By 2005, OHIP had stopped covering physiotherapy and chiropractic care. Most outpatients are not covered for psychological treatment or the therapy they need to learn to speak again after a brain injury. So instead of lining up for public health care, survivors of accidents must submit treatment plans to insurance companies, requesting approval for treatment in the private sector. That call is made not only with an eye to the care required, but to its affordability.

Insurers insist that rising medical costs put them on the brink of financial ruin. There’s just one problem with that claim: If the whole industry needs to be overhauled to account for such costs, why do a number of companies continue to make impressive profits? And medical and rehab costs have been rising for many years. Why did insurers not propose a rise in rates a long time ago? Some companies have failed to respond to these obvious market forces and are predictably sinking as a result.

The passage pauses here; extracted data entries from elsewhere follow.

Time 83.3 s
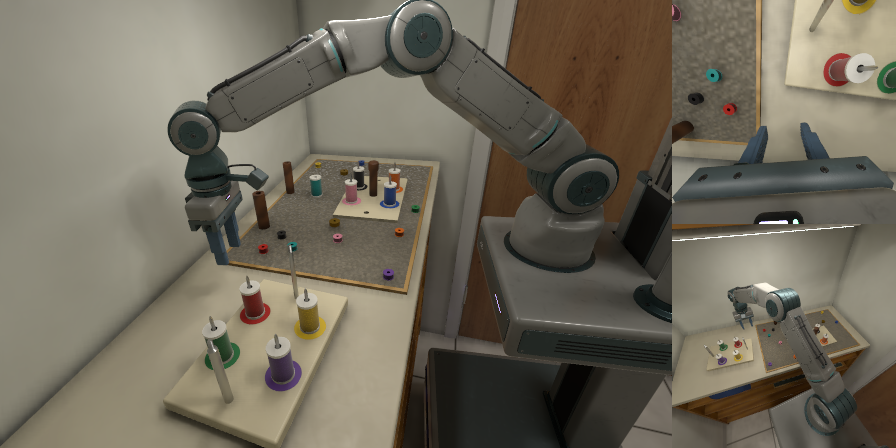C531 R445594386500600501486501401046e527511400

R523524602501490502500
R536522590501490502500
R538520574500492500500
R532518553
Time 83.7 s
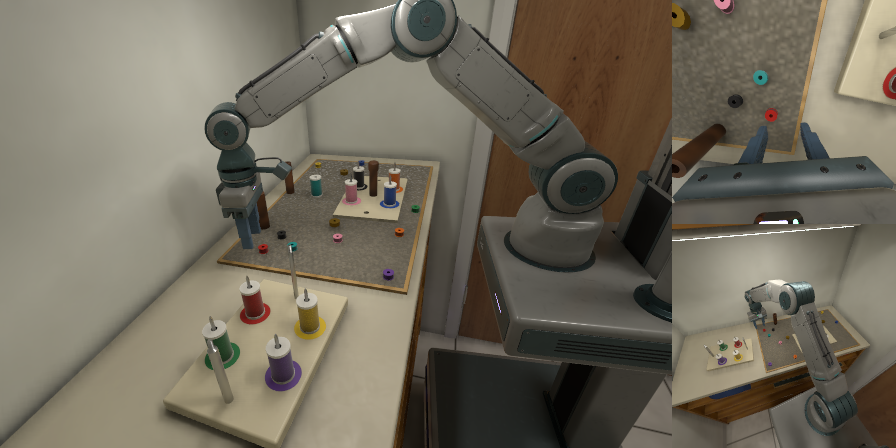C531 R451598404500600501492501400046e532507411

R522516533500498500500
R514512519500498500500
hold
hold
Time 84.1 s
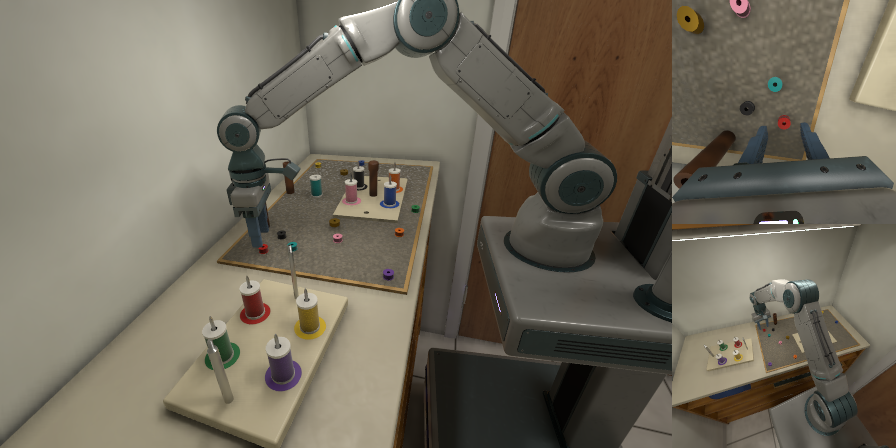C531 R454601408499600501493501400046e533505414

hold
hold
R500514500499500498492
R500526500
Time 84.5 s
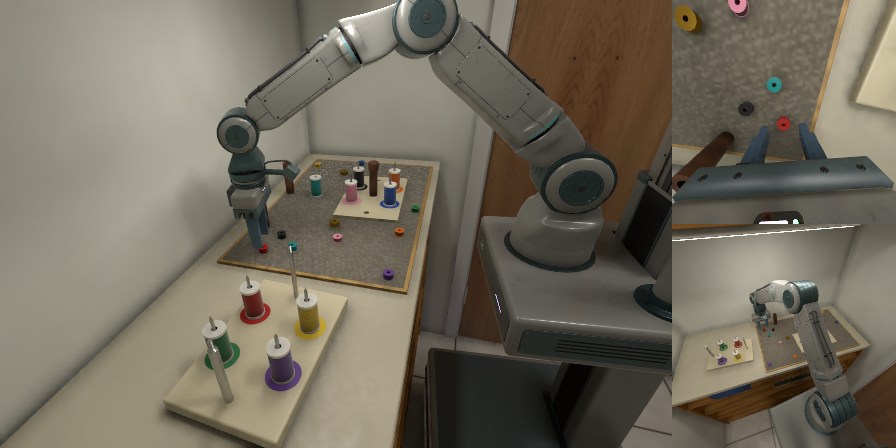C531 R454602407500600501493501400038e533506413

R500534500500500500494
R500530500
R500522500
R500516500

But by no means all. MSA Research, an analytical research firm focused on the Canadian insurance industry, lists the total income of Canadian property and casualty insurance companies in 2008 as more than $2.6 billion. That’s down from previous years but still impressive, and after a decade in which insurance industry profits rose continuously from more than $100 million in 2000 to many times that figure in 2007.

But rather than weathering the economic crisis like other industries, auto insurers are asking the government to legislate them out of a downturn.

And they’re asking for help without first finding ways to increase efficiency on their own.

Insurance companies spend an enormous amount of money on bewildering bureaucratic procedures that are – even according to FSCO – costly and increasingly difficult to navigate.
They send out “independent examiners” to assess accident victims who have already been assessed, sometimes several times.

It’s meant as an occasional check to make sure therapists are not requesting unnecessary treatment. But according to a recent report by the Insurance Bureau of Canada, this corrective measure has become a subindustry in its own right. For every dollar insurance companies spend on treatment, they spend an additional 60 cents or more on assessments alone.

There is a host of other factors too, which have an impact on insurers’ performance, from their handling of premiums and payouts, to marketing, forecasts and investments. All of this and more affects insurers’ profits, but they have instead drawn apocalyptic graphs of rising medical costs and falling profits, begging governments to step in to rectify the ratios.

This would not be the first time. Back in 2003, insurers persuaded the Ernie Eves government to double the amount insurance companies receive in deductibles.

Families whose loved ones were killed or injured must pay insurance companies thousands of dollars out of their settlements. This is a gross injustice, which continues to this day.

To its credit, FSCO recommended the government eliminate deductibles for fatal claims and reduce them for the rest. This would allow more people to access justice without being deterred by the threat of financial penalties.

But by seeking a 75 per cent reduction in accident benefits, insurers are trying to balance their books on the backs of accident victims.

There’s no question the system is in need of an overhaul. Insurers are sometimes billed for unnecessary or inappropriate medical assessments. Inexperienced insurance adjusters reject treatment plans without good reason. But before begging for deliverance, insurers should first purge their costly and creaky bureaucracy.

Accident survivors should be given treatment that is reasonable and necessary – not the cheapest and most expedient.

The kind of treatment necessary, and when it should cease, should be determined by close medical scrutiny, not by a crude bottom line.

Cutting off people in need of care would leave them in a state of deep distress. We run the risk of making people suffer not only from untreated physical illnesses, but from the psychological illness that results.

In an effort to save a few thousand dollars, we would have instead a number of people who do not heal, do not return to work and who then depend on a host of public services.

In this scenario, we all end up paying.